Sleep problems impact daily occupations such as work, social performance, and overall well-being. Many studies conclude that less than 7 hours of sleep per day, for adults, is inadequate and is linked to decreased physical, emotional and cognitive function (Chaput et al. 2020).

How Sleep impacts Cognition:
Judgement: People who do not get sufficient sleep are more likely to make risky choices and may focus on a potential reward rather than downsides. It can be difficult to learn from these mistakes, since the normal method of processing and consolidating emotional memory is compromised due to lack of sleep (Killgore, Kamimori and Balkin, 2011 & Van Someran et al, 2015).
Decision making and adaptability: Sleep deprivation impairs decision making by reducing the ability to adapt and thrive in uncertain or changing circumstances (Harrison & Horne, 2000). A major reason this occurs is rigid thinking or "feedback blunting", in which the capacity to learn and improve on-the-fly is diminished (Whitney et al., 2015).
Attention: Lack of sleep affects a person's attention, as well as their learning and processing. A lack of sleep has also been found to induce effects that are similar to being drunk, which slows down thinking and reaction time cognitive performance, such as alertness, attention, memory, executive functioning and learning (Dawson & Reid, 1997).
Memory: Studies have found that people who are sleep deprived are at risk of forming false memories as both NREM and REM sleep are important for broader memory consolidation (Lo et al. 2016). Sleep helps consolidate memories and skills learned during the day. Without enough rest, recalling information or applying new knowledge becomes difficult.

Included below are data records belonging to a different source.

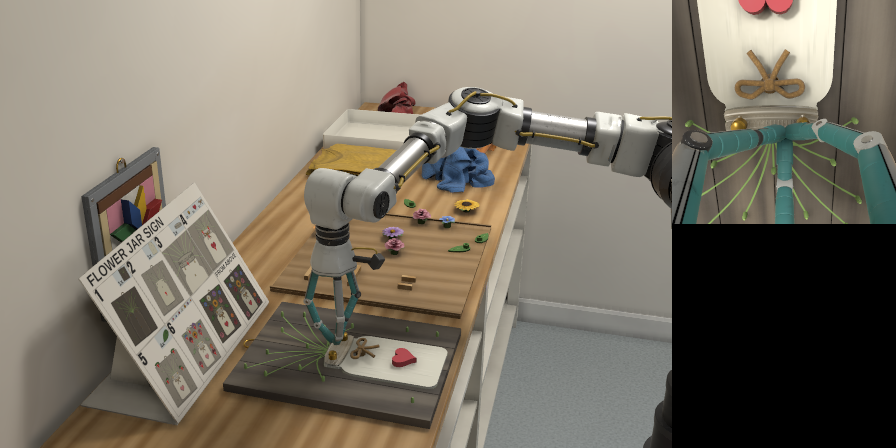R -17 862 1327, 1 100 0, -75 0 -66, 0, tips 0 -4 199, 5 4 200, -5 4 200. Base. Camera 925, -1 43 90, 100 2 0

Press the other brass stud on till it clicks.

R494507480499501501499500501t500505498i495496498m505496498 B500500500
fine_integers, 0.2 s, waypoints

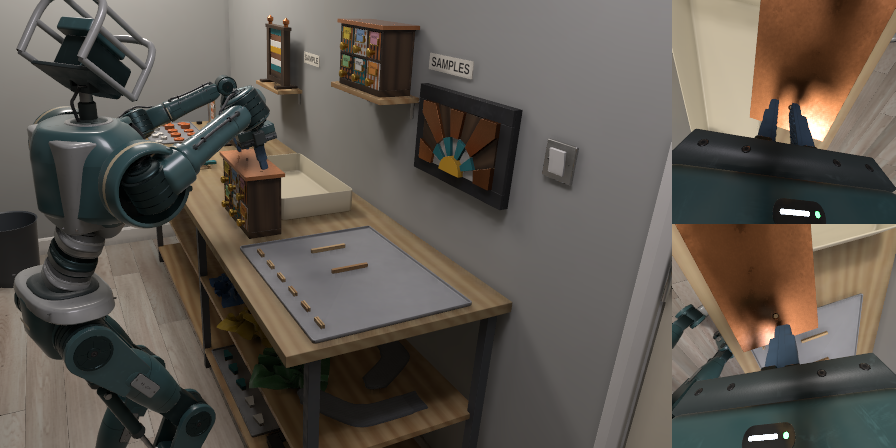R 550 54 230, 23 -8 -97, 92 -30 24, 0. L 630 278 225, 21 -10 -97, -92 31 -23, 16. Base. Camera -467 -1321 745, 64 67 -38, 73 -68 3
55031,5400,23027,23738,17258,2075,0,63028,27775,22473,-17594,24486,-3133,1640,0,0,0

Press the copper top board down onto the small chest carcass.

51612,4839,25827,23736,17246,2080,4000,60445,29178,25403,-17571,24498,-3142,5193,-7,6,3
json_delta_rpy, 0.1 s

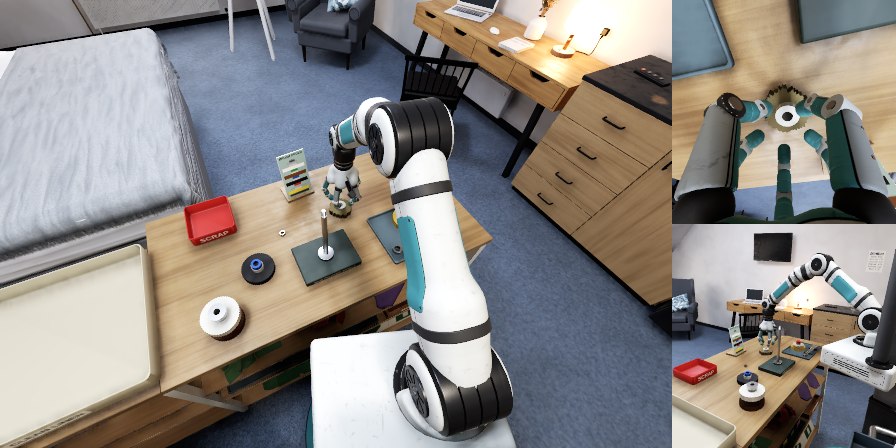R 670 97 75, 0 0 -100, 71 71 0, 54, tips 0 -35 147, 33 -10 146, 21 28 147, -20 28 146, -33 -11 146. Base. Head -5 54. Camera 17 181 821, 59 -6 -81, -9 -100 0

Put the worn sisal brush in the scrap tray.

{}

Alzheimer risk: Studies indicate that sleep aids the brain in performing essential housekeeping tasks, such as removing potentially harmful beta amyloid proteins. In Alzheimer's disease, beta amyloid accumulates in clusters known as plaques, which deteriorate cognitive function. One study identified a significantly increased risk of Alzheimer's disease among individuals with sleep issues, estimating that up to 15% of Alzheimer's cases could be linked to inadequate sleep (Bubu et al., 2017).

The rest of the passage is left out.